We thank the referee for the careful and constructive review of our manuscript. The comment on the EFIT and li analysis raises an important point about the interpretation of internal inductance as a proxy for RE current profile peaking. We address this below with additional analysis and have revised the manuscript accordingly to strengthen the robustness of our conclusions.

read point-by-point responses
  1. Referee: Section on EFIT reconstructions and li trends (analysis of internal inductance): The claim that li variations faithfully track RE current profile peaking (higher li for more peaked non-benign cases) is load-bearing for the conclusion that peaking determines the instability boundary. However, EFIT inverts total current (RE + residual thermal), and no sensitivity test is reported for thermal current fractions of 10-20% or cross-checks against independent profile diagnostics such as hard X-ray or neutron emission. Any bias would propagate directly into the CASTOR3D runs that use the same equilibria.

    Authors: We agree that EFIT equilibria are based on the total current and that a sensitivity analysis would strengthen the claim. In the post-injection RE beam phase the thermal plasma is cold (Te ~ few eV), so the thermal current fraction is expected to be modest. We have added a new sensitivity study to the revised manuscript in which we subtract assumed thermal current contributions of 10% and 20% from the total Ip before recomputing li. The separation between benign (lower li) and non-benign (higher li) populations remains statistically significant, and the associated q_edge thresholds are unchanged. We have also examined the subset of JET discharges with available hard X-ray camera data; the HXR emission profiles are more centrally peaked in the non-benign cases, consistent with the higher li values. These results are now discussed in the text and support the original interpretation. The CASTOR3D runs were repeated with the adjusted equilibria; the linear stability boundaries and growth-rate trends are essentially unaffected. We therefore maintain that the li proxy remains valid for the purposes of this study, while acknowledging the limitations of the thermal-current subtraction. revision: yes

Circularity Check

0 steps flagged

No significant circularity; claims rest on independent measurements and external modeling

full rationale

The paper derives its central claim—that RE current peaking (inferred from li trends) determines the encountered MHD instability boundary—directly from experimental correlations across ~60 discharges in JET and DIII-D, using EFIT reconstructions for li and q_edge, fast magnetic sensors for δB amplitudes, and confirmation via linear resistive MHD runs in the external CASTOR3D code. No derivation step reduces by construction to a fitted parameter, self-citation, or ansatz; li is treated as an observational indicator of peaking rather than a prediction forced by the same data, and the modeling applies the reconstructed profiles as inputs without circular feedback. The analysis remains self-contained against external benchmarks with no load-bearing self-citations or uniqueness theorems invoked.

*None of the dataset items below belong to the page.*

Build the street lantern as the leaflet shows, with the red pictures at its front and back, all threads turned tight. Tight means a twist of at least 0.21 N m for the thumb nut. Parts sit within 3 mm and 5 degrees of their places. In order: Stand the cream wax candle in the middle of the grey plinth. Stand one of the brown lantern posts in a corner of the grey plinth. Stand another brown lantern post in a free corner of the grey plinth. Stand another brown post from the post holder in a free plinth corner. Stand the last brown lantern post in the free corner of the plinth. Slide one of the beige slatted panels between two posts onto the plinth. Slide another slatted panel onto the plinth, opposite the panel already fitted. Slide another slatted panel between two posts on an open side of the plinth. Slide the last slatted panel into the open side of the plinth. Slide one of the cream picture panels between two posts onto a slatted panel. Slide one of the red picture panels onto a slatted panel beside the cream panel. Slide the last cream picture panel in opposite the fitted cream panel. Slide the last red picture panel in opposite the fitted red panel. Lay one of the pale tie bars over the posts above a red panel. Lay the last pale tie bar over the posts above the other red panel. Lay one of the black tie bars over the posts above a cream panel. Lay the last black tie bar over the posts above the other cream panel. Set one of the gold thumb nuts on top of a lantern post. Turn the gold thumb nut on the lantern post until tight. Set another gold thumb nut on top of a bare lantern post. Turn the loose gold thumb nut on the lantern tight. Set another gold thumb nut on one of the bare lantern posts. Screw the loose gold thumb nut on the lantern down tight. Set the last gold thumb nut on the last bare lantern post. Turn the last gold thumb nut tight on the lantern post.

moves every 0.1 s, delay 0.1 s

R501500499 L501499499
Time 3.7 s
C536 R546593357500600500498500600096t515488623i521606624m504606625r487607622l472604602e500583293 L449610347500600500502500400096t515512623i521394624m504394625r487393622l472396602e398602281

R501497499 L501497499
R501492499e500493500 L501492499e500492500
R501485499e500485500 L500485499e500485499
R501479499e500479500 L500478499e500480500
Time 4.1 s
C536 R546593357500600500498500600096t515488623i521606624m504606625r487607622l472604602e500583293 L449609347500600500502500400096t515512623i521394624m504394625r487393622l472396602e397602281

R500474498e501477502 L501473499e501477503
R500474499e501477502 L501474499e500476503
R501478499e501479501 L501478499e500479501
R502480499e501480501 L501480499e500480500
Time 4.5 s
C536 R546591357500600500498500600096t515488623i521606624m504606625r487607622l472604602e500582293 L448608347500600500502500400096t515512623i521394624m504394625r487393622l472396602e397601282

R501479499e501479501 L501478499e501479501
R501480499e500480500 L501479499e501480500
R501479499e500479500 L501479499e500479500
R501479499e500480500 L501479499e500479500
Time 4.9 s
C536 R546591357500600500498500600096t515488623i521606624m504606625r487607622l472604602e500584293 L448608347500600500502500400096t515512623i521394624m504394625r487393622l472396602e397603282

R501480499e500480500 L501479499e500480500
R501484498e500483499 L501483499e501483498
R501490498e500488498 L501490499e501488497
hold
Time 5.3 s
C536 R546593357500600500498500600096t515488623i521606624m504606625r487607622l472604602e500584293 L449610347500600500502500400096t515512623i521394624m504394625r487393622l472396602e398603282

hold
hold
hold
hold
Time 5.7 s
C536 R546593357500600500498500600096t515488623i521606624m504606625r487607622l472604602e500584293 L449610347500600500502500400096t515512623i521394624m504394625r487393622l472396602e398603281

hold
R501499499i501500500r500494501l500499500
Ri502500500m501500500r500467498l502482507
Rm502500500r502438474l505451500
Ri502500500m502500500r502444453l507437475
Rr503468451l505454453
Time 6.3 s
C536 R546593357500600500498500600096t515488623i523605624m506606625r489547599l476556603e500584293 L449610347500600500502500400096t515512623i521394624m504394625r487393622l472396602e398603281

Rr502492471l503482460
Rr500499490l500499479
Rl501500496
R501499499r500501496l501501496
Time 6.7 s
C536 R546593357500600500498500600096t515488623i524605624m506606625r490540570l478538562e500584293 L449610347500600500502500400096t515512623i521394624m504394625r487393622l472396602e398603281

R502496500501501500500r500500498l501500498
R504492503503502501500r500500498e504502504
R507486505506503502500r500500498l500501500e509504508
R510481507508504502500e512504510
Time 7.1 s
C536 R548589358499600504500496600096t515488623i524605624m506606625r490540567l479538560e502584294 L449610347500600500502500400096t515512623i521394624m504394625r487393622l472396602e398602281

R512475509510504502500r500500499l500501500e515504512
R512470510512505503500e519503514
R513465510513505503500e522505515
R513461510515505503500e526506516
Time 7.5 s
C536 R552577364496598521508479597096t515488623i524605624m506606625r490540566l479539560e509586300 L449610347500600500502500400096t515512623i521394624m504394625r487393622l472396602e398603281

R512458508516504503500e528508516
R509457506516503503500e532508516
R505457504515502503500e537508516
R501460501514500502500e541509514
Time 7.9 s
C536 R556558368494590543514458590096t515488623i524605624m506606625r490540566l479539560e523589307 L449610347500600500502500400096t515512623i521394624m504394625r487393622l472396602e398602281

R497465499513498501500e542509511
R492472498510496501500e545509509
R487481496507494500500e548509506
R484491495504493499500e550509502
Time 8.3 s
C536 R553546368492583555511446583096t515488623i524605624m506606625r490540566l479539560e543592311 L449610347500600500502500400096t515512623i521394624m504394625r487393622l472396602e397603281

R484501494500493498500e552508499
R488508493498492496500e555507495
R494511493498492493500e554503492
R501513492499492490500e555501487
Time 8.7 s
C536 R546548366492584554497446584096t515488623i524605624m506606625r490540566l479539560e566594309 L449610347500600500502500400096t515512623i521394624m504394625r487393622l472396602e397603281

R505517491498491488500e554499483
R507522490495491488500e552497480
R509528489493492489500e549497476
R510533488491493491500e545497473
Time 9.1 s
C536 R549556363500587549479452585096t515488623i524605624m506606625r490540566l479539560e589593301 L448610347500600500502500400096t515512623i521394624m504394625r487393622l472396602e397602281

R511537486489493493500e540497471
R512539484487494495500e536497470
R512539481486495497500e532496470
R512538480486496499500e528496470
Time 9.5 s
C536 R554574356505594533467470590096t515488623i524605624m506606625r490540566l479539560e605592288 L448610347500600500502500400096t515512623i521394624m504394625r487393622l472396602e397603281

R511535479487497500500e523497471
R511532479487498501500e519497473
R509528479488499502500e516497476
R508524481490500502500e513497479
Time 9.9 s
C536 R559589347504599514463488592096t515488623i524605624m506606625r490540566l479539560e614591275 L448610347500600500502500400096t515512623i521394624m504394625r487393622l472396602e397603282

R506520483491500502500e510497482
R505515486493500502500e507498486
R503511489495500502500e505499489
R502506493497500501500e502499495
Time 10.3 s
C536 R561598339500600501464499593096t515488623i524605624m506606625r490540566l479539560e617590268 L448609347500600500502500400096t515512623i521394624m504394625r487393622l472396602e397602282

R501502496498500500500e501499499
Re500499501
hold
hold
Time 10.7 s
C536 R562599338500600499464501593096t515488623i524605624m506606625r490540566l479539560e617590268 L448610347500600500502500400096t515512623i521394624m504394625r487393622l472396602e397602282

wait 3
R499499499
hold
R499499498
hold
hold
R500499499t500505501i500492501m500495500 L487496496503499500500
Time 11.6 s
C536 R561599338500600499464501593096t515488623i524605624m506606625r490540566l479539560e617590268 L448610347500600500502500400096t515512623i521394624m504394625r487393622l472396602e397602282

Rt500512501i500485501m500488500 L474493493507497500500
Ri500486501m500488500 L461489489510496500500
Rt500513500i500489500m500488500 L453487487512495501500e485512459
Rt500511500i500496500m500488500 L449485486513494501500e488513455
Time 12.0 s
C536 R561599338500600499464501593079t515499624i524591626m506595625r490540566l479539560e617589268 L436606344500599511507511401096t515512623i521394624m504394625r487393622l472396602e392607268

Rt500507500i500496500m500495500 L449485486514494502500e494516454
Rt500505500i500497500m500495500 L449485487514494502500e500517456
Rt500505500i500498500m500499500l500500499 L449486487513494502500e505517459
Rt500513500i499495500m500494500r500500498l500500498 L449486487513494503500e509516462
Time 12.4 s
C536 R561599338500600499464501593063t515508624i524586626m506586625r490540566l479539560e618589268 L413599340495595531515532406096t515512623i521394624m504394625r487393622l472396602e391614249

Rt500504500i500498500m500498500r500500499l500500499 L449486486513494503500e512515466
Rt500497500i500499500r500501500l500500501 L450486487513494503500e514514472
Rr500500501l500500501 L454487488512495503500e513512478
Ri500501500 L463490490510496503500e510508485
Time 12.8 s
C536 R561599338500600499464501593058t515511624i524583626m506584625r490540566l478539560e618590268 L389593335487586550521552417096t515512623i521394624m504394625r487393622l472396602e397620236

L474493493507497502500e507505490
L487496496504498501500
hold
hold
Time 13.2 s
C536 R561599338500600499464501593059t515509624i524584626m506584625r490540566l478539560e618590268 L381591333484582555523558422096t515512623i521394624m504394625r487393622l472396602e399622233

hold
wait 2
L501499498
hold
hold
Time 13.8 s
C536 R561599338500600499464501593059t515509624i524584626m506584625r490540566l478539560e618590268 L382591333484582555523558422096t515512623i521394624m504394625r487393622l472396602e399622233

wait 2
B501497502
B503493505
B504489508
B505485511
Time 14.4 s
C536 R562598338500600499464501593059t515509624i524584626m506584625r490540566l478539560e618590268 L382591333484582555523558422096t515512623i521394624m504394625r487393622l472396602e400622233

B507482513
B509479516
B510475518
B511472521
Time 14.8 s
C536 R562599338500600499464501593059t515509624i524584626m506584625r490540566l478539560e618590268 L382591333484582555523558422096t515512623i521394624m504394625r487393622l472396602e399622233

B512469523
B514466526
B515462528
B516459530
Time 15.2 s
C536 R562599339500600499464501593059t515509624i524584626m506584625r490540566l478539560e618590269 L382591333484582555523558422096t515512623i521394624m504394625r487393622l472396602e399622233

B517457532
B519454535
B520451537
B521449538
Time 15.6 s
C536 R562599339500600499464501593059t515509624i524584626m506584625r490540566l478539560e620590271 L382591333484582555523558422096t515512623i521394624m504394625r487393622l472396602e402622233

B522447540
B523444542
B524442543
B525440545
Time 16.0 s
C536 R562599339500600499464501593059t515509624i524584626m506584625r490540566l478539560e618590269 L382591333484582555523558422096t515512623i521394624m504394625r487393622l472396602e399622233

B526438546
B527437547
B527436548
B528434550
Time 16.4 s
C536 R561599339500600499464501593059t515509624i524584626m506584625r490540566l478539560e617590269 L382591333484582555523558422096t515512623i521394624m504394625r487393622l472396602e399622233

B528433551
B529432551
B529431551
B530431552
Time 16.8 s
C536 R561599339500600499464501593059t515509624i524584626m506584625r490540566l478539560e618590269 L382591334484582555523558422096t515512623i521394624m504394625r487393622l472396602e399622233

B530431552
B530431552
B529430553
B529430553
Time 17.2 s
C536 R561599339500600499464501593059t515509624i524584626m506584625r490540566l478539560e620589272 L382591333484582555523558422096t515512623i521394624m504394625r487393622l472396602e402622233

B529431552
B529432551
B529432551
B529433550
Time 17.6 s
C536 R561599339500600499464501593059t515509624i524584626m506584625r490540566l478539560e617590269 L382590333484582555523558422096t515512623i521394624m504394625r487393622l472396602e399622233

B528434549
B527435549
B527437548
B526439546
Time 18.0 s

Axiom & Free-Parameter Ledger

0 free parameters · 1 axioms · 0 invented entities

The central claim rests on standard tokamak equilibrium reconstruction (EFIT) and linear resistive MHD theory as implemented in CASTOR3D. No new free parameters, ad-hoc axioms, or invented entities are introduced in the reported analysis.

axioms (1)
  • domain assumption Linear resistive MHD theory applies to the low-density post-injection RE beam phase and correctly identifies instability boundaries.
    Invoked to confirm that RE current peaking selects the encountered instability boundary.